Pero Diego murió porque los amores mueren, las pasiones mueren, esas muertes que nos duelen en rincones del cuerpo que no tienen nombre.
El 25 de noviembre de 2020 murió Diego en la desmesura de un chiquero planetario, porque todo en Diego siempre fue desmesurado. Y su vida nos pasó por delante de los fanales, como si asimismo -y un poco así sucedió- fuésemos a morir, nosotros.
¿Qué habrá pasado por delante de los fanales de Diego?
En una villa nació, «quiero jugar, en Primera y jugar, el Mundial», 20 de octubre de 1976, Argentinos, selección tierno, Boca Juniors, España 82, Barcelona, Napoli, la mano de Dios, el gol del siglo, barrilete cósmico, Nápoles te ama pero Italia es nuestra pueblo, y todo el mundo cantó Maradó Maradó, me cortaron las piernas, te lo juro por las nenas, cambio en Boca sale Maradona entra Riquelme, se le escapó la tortuga, la pelota no se mancha, la tenés adentro, si yo fuera Maradona viviría como él.
Sabíamos que algún día deberíamos contar esta tristeza, pero nunca pudimos haber, imaginado que fuera así, aislados, amenazados por un virus perjudicial, trabajo remoto, grupo, de whastapp, vos esto, vos lo aquello, yo estoy cerca yo más acullá, esa cosa impersonal y fría de la virtualidad mientras un dolor inexplicable nos empujaba el {cielo} con destino a debajo y se cocinaba a fuego moroso la rebeldía popular del día subsiguiente en la Casa Rosada.
Porque no se puede ser acertado en soledad, como dijo Leonardo Favio, pero siquiera es posible frenar solos las tristezas que van al ángulo.
«Murió el fútbol», resumió ese mismo día el periodista Horacio Pagani, mientras la conmoción se replicaba en los medios del mundo impasible. «Es como si se hubiese muerto un {familiar} de todos», acertó alguno por la tele. En la era de la fugacidad parecían pulverizarse las medidas convencionales del tiempo. Y otra desmesura: la belleza multiplicada en el rememoración.
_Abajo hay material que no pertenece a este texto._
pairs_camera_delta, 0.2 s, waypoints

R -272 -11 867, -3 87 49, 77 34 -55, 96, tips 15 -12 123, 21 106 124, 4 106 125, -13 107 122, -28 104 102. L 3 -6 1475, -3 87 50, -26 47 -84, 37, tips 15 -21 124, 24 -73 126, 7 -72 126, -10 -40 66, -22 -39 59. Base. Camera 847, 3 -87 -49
«No sé por qué comedia de profesionalismo digo Maradona cuando mi corazón destrozado dice Diego», escribió Juan José Becerra.
«Eras un fasto, Diego, y un zarpe. Un pliegue de la vida dura que albergaba la fiesta y se aferraba ahí, porque cuánto cuesta radicar, Diego, y cuánto morir, y cuánto tocar el {cielo} con las manos y que se te llene todo de caranchos», escribió Gabriela Cabezón Cámara.
«Yo me robaría el cajón de Maradona/ saldría en un carro de botellero/ como los que había en mi barrio,/ cuando chica./ O mejor en el carro de Pascualito/ que pasaba por el frente/ de la casa de mi nona./ Me robaría al Diego/ para pasearlo por todos los barrios de pibes pobres/ por todos los bordes/ de los bordes», escribió Liliana Campazzo.
El 25 de noviembre de 2020 murió Dios, o el más humano de los dioses según Galeano, la historia desbordando de su propio cauce igual que todas las vidas que vivió le desbordaban el cuerpo; y a la vez murió un hombre un padre un hijo un hermano, para cada uno de nosotros un riquezas íntimo, otro roca de arena en el desierto interminable de la soledad y la tristeza; lo infinito y lo efímero; lo enorme y lo pequeño; como ese haiku de Borges: ¿Es un imperio/ esa luz que se apaga/ o una luciérnaga?